Também por cá estamos agora a assistir à ascensão organizada de um novo

radicalismo de direita. E olhamos o fenómeno como quem observa de fora a

vida de um organismo criado num laboratório. Na sua coluna de segunda-feira,

no Expresso, Daniel Oliveira apontava o fascínio da comunicação social pelo

congresso do Chega, em Évora – um fascínio que não equivale a um apoio, dizia

Daniel Oliveira, mas tem quase o mesmo efeito. Devemos então colocar a

questão: de onde nasce esse fascínio? Nasce daquilo a que Adorno, na sua

análise da “personalidade autoritária” como fundamento do fascismo, chamou o

“factor F”. Trata-se do triunfo de uma irracionalidade que gera a necessidade

paranóica, tanto mais forte quanto mais vazia de conteúdos reais, de crer, odiar

e combater um inimigo absoluto. E no combate a esse inimigo essencialmente

abstracto, espectral, mas que depois ganha corpo em pessoas, entidades e

realidades empíricas, o primeiro dever que o combatente assume perante o seu

chefe é o de não ter dúvidas. Por isso, nenhuma racionalidade e sentido da

realidade conseguem ser armas eficazes. Contra este radicalismo, não há

refutação crítica eficiente. O fascínio por este fenómeno é muito semelhante ao

que sentimos pela estupidez.

Usei com cálculo a expressão “novo radicalismo de direita” para evocar um texto

de Adorno com esse título, que permaneceu inédito até 2019. Editado na

Suhrkamp com um longo posfácio de Volker Weiss, um historiador alemão que

se tem dedicado à história e à actualidade da extrema-direita, ao fim de menos

de um ano esse opúsculo já tinha vendido na Alemanha 70 mil exemplares, o que

se explica pela pertinência actual do tema, aspecto para o qual Volker Weiss
chama a atenção.
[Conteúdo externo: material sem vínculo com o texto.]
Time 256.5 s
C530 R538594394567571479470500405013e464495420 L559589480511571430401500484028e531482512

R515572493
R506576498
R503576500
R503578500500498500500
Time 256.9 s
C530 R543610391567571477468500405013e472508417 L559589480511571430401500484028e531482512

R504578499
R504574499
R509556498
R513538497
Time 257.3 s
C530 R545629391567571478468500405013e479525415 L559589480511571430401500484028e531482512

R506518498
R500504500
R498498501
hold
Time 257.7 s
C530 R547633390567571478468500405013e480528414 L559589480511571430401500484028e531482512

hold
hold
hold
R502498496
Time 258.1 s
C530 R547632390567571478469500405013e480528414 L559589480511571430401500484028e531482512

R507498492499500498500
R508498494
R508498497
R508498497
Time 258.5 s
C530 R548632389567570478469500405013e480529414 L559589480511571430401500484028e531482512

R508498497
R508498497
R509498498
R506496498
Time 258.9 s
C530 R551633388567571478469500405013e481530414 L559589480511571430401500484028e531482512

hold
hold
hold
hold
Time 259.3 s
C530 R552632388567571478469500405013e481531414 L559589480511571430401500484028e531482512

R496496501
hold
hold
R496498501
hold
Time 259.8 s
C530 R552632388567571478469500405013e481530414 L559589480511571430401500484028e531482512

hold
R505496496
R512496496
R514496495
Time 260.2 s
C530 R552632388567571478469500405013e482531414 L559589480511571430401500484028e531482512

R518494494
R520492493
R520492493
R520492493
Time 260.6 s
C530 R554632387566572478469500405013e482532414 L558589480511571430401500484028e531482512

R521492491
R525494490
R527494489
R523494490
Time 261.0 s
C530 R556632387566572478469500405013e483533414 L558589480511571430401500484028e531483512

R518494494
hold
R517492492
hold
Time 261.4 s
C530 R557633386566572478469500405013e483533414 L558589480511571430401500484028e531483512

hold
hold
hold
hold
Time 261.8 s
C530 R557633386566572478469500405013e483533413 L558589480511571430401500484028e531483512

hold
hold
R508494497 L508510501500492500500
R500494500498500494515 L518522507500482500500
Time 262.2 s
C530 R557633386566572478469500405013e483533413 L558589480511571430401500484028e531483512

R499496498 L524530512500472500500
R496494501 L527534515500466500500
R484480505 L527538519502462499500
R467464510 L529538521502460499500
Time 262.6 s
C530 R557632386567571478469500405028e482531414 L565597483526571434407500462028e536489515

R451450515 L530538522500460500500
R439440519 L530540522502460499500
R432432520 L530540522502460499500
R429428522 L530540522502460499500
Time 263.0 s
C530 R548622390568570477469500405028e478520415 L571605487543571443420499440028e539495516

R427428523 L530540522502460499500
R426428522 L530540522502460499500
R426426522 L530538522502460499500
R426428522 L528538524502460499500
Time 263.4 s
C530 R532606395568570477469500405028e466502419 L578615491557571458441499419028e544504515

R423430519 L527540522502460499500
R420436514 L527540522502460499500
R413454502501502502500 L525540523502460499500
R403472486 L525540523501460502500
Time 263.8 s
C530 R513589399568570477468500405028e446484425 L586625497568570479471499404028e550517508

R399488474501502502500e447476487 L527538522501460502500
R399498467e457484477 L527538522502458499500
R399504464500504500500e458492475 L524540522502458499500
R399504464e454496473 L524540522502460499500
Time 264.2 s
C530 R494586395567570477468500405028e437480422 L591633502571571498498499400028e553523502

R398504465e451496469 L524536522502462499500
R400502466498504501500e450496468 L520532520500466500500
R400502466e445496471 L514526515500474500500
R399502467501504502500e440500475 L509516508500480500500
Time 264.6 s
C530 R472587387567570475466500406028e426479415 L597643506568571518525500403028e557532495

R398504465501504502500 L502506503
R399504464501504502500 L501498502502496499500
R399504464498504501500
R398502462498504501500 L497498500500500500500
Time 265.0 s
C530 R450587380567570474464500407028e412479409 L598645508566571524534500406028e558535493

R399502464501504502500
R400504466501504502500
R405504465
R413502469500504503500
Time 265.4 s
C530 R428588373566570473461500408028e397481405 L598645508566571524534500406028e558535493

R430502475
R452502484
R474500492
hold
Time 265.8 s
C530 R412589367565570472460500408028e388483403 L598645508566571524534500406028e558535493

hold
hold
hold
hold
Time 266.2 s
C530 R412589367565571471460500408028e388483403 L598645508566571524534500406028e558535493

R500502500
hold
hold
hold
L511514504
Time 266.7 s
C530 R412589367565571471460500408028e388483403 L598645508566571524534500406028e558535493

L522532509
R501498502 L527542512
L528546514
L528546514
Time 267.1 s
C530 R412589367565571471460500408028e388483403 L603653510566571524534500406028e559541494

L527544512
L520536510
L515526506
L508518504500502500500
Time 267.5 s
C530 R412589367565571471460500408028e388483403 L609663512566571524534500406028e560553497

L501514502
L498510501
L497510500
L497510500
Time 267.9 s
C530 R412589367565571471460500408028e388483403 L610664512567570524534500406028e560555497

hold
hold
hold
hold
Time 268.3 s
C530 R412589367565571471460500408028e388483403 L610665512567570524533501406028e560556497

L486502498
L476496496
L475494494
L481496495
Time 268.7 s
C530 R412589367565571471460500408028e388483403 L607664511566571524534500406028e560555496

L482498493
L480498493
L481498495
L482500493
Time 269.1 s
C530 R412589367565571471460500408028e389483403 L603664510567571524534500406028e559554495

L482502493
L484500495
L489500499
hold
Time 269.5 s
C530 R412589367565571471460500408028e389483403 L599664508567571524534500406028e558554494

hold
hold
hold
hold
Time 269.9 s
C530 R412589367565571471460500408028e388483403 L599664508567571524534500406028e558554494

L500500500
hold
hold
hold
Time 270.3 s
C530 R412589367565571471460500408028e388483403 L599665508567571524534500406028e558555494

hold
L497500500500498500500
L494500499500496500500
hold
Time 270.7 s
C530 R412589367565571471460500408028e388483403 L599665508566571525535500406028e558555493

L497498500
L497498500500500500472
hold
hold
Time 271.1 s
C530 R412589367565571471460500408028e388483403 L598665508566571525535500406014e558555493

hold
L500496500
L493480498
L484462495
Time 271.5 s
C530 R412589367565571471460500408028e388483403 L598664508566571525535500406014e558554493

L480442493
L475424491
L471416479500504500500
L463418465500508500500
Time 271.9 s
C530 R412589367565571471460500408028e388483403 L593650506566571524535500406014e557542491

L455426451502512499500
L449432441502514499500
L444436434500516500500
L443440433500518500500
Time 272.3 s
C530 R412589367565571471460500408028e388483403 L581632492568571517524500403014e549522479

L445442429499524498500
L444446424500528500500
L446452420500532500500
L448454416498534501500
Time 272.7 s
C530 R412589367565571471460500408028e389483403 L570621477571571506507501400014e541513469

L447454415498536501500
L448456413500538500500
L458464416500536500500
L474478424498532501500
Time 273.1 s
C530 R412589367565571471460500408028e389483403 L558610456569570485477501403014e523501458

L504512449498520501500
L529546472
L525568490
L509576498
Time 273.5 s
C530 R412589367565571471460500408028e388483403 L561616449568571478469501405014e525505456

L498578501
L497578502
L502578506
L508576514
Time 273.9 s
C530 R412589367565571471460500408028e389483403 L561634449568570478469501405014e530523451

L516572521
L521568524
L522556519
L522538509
Trata-se da transcrição de uma conferência que Adorno fez

em 1967, na Universidade de Viena, a convite de uma associação de estudantes

socialistas austríacos. O contexto político na República Federal da Alemanha de

1967 explica o conteúdo desta conferência: um partido neo-nazi, o NPD (Partido

Nacional-Democrático), formado em 1964, tinha obtido óptimos resultados em

eleições regionais e esteve quase a entrar no Bundestag, o parlamento da RFA.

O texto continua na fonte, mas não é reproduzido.